The policy contained the following clause:
“To pay all sums determined to be payable as provided below, which the owner or operator of an uninsured motor vehicle would be legally responsible to pay as damages to the insured because of bodily injury sustained by the insured, caused by accident, and arising out of the ownership, maintenance or use of such uninsured motor vehicle; provided however, for the purposes of this coverage: (1) Insurance under Coverage A of this policy must be in effect at the time of such accident; (2) determination as to whether the insured is legally entitled to recover such damages, and (if so entitled) the amount thereof, shall be made by agreement between the insured and the Company or, in the event of disagreement, by arbitration; (3) no cause of action shall accrue to the insured unless within one year from the date of accident (a)

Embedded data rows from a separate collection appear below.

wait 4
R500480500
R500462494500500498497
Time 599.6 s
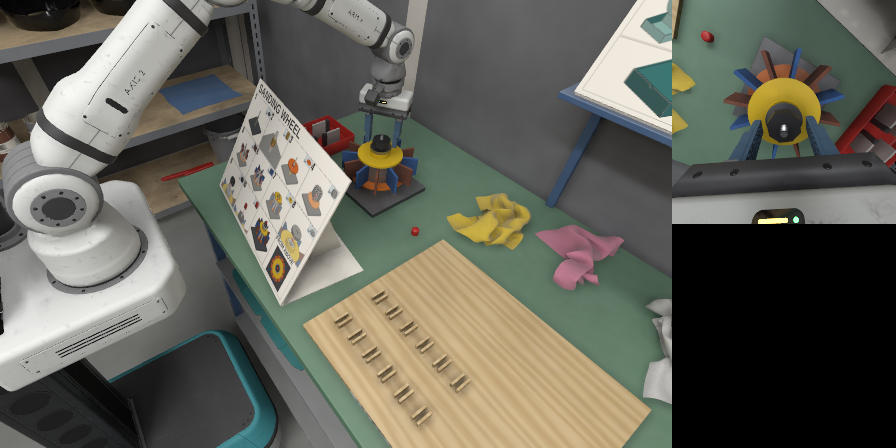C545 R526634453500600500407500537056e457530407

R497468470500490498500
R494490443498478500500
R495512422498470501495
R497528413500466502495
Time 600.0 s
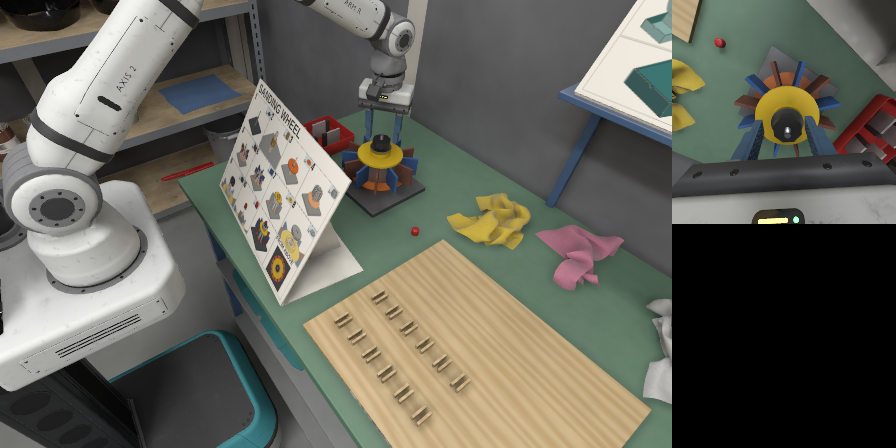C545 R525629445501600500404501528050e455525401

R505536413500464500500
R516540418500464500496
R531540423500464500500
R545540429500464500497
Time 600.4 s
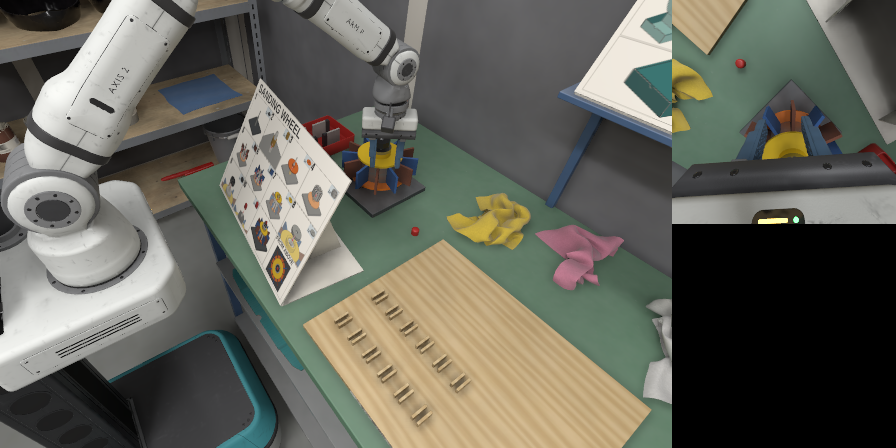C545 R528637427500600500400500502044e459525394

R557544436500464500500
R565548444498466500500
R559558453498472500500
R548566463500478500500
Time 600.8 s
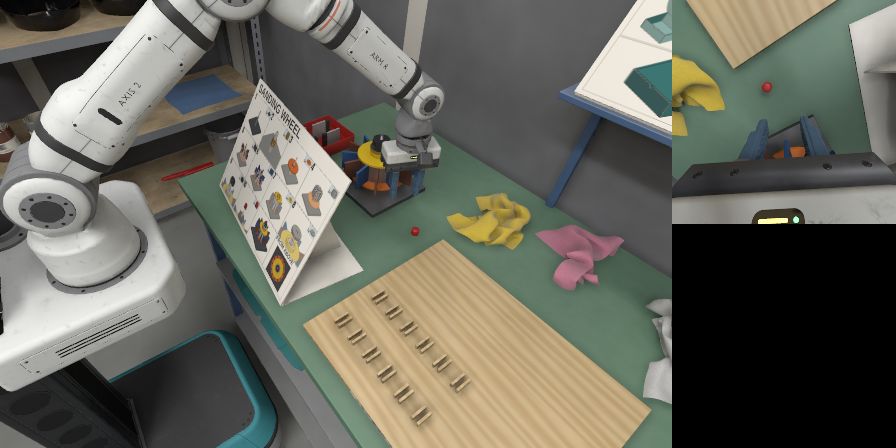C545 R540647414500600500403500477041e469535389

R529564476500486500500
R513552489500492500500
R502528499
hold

suit for bodily injury has been filed against the uninsured motorist, in a court of competent jurisdiction, or (b) agreement as to the amount due under this Part II has been concluded, or (c) the insured has formally instituted arbitration proceedings; * * *.” (Emphasis added)

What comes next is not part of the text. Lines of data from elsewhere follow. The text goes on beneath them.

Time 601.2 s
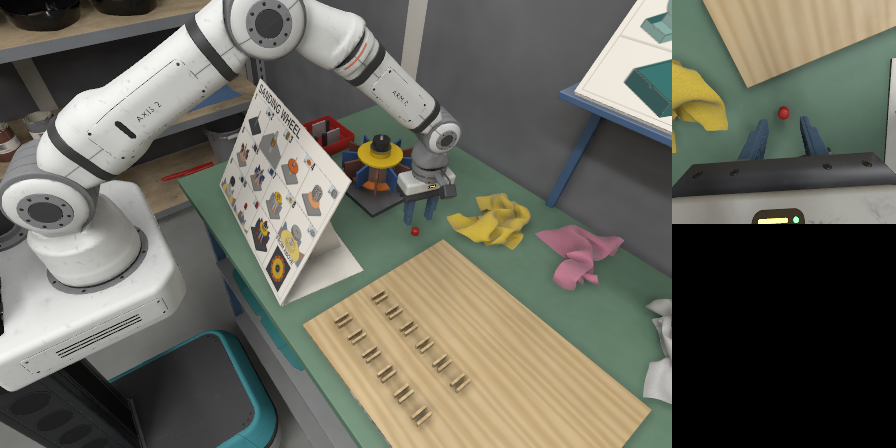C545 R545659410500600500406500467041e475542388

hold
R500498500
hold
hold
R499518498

The quoted clause above obligates the defendant to pay all sums which the uninsured motorist would be obligated to pay as damages. However, the insured has no cause of action against his insurer under the uninsured motorist provision of his policy unless the insured has filed a suit for bodily injury against the uninsured motorist within one year from the date of the accident. The provision applies generally to an “uninsured motorist” and to an “uninsured motor vehicle.” It is doubtful that defendant intended the clause requiring suit to be brought within one year to apply to a hit-and-run motorist, since the policy defines a hit-and-run motorist as one whose identity cannot be ascertained. No action can be brought against an unidentified party.
In this case, the trial court found that “plaintiff did not know and had no means of learning the identity” of the hit-and-run driver. The defendant‘s adjuster testified that had an uninsured motorist claim been filed by plaintiff, he “probably would not have been able to locate” the hit-and-run driver. If plaintiff did not know and had no means of ascertaining the identity of the hit-and-run driver, it would have been impossible for him to have filed an action against him and complied with the coverage requirement. Under these circumstances, we do not believe that filing an action against the uninsured motorist was a condition precedent to plaintiff‘s cause of action against defendant.

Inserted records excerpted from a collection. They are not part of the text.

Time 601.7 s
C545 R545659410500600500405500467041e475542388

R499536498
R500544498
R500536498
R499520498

The courts have applied the contract statute of limitations because the intent of uninsured motorist coverage is to protect the insured, and is not to provide free liability insurance for the otherwise uninsured motorist. The insurer does not represent the uninsured motorist; the insurer represents itself on its own contract with its own insured who has paid a premium for this feature of his contract of insurance. Consequently, the liability of the insurer is based on its contract with the insured, and any claim of the insured also is governed by the contract. Sahloff v. Western Casualty and Surety Co., 45 Wisc 2d 60, 171 NW2d 914 (1969).
Finding no error, the judgment is affirmed.